AS OSCAR WILDE was escorted to the Old Bailey in 1895, one or two newspaper men noted that the disgraced author had under his arm a large volume bound in yellow. According to subsequent reports in the media, the yellow-backed tome that Wilde took with him to the first of his two trials was The Yellow Book, the hardbacked quarterly periodical edited by Henry Harland and Aubrey Beardsley. (1) As it happened, the book clutched under Wilde's arm was a French novel; the yellow dust jacket generally denoted either risque French fiction or popular novels sold at railway bookstalls. But as far as the newspapers were concerned, Wilde was accompanied to his trial by The Yellow Book, and such media reports cemented in the cultural imagination of the 1890s an association between The Yellow Book, aestheticism and Decadence and, after April and May 1895, homosexuality. The association was reinforced intertextually by the fact that the very title of The Yellow Book appears to allude to an episode in Wilde's novel, The Picture of Dorian Gray, when Dorian's incipient decline into decadence and degeneracy is anticipated in the moment when "His eye fell on the yellow book that Lord Henry had sent him"--an edition of Huysmans's bible of French Decadence, A Rebours. (2)

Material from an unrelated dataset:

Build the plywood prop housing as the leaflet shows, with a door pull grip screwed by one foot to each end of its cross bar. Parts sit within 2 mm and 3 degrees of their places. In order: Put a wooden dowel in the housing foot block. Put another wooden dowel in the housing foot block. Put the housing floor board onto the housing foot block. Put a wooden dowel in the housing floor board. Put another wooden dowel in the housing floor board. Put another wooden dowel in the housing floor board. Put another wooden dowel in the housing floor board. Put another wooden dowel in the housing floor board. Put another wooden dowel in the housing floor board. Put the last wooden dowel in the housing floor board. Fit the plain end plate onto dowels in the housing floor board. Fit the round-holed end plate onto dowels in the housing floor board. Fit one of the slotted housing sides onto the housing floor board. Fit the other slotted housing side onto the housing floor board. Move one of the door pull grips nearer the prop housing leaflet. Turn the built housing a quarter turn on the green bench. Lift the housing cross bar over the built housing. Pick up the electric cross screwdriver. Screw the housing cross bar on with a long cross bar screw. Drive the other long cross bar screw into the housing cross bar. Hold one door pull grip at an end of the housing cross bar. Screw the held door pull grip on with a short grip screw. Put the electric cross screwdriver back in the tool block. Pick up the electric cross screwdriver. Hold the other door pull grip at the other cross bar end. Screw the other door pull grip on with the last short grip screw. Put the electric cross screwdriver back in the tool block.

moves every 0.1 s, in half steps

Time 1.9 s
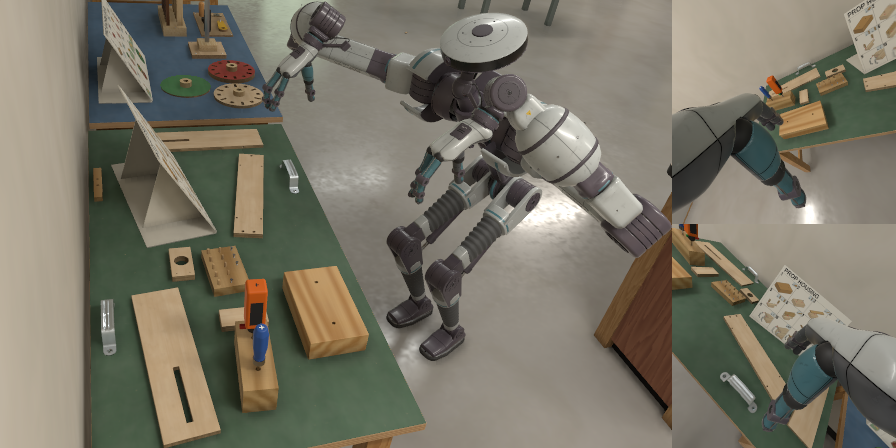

The Yellow Book, like other avant-garde publishing projects of the 1890s, paid a high price for its apparent connection with Wilde: "It killed The Yellow Book and it nearly killed me," John Lane would claim in later years, and he was barely exaggerating. (3) As well as The Yellow Book, Lane also published the high-profile Keynote series of novels under the Bodley Head imprint. (4) In the moral panic that ensued after the sentencing of Wilde to two years hard labour for "acts of gross indecency," Lane's premises in Vigo Street were attacked by a stone-throwing mob. The hitherto popular New Woman fiction--a good deal of which had been published in Lane's Keynote series--also came under pressure, with Punch triumphantly announcing in December 1895 "THE END OF THE NEW WOMAN--The crash has come at last." (5) Aubrey Beardsley, as readers of this journal well know, was another who fell victim to the moral rearguard action and, in the wake of Wilde's imprisonment, he was sacked as art editor of The Yellow Book; all traces of his definitive illustrative work for the quarterly were removed from the April 1895 edition before it was released for publication. (6) This essay will explore the cultural nexus that formed itself around Wilde, The Yellow Book and the New Woman writers, arguing that Harland's journal of art and literature was an important conduit for women writers at the fin de siecle.

There is a distinct irony in the fate of Beardsley, for he and Henry Harland had, from the outset, ruled out any involvement of Wilde in The Yellow Book project. Some cultural historians have interpreted the embargo on Wilde as evidence of a homophobic editorial policy. (7) The truth was, though, that there was a distinct sense of rivalry between Beardsley and Wilde, who in many respects were all too similar; this was much more likely to have been the reason for Wilde's exclusion. Wilde had disliked Beardsley's illustrations for Salome, which had been commissioned by John Lane, (8) and the two men's mutual antagonism was fuelled by Wilde's rejection of Beardsley's translation of Salome in favour of a rendering by Lord Alfred Douglas. (9) Wilde himself was dismissive of The Yellow Book, claiming that it was "not yellow at all." (10)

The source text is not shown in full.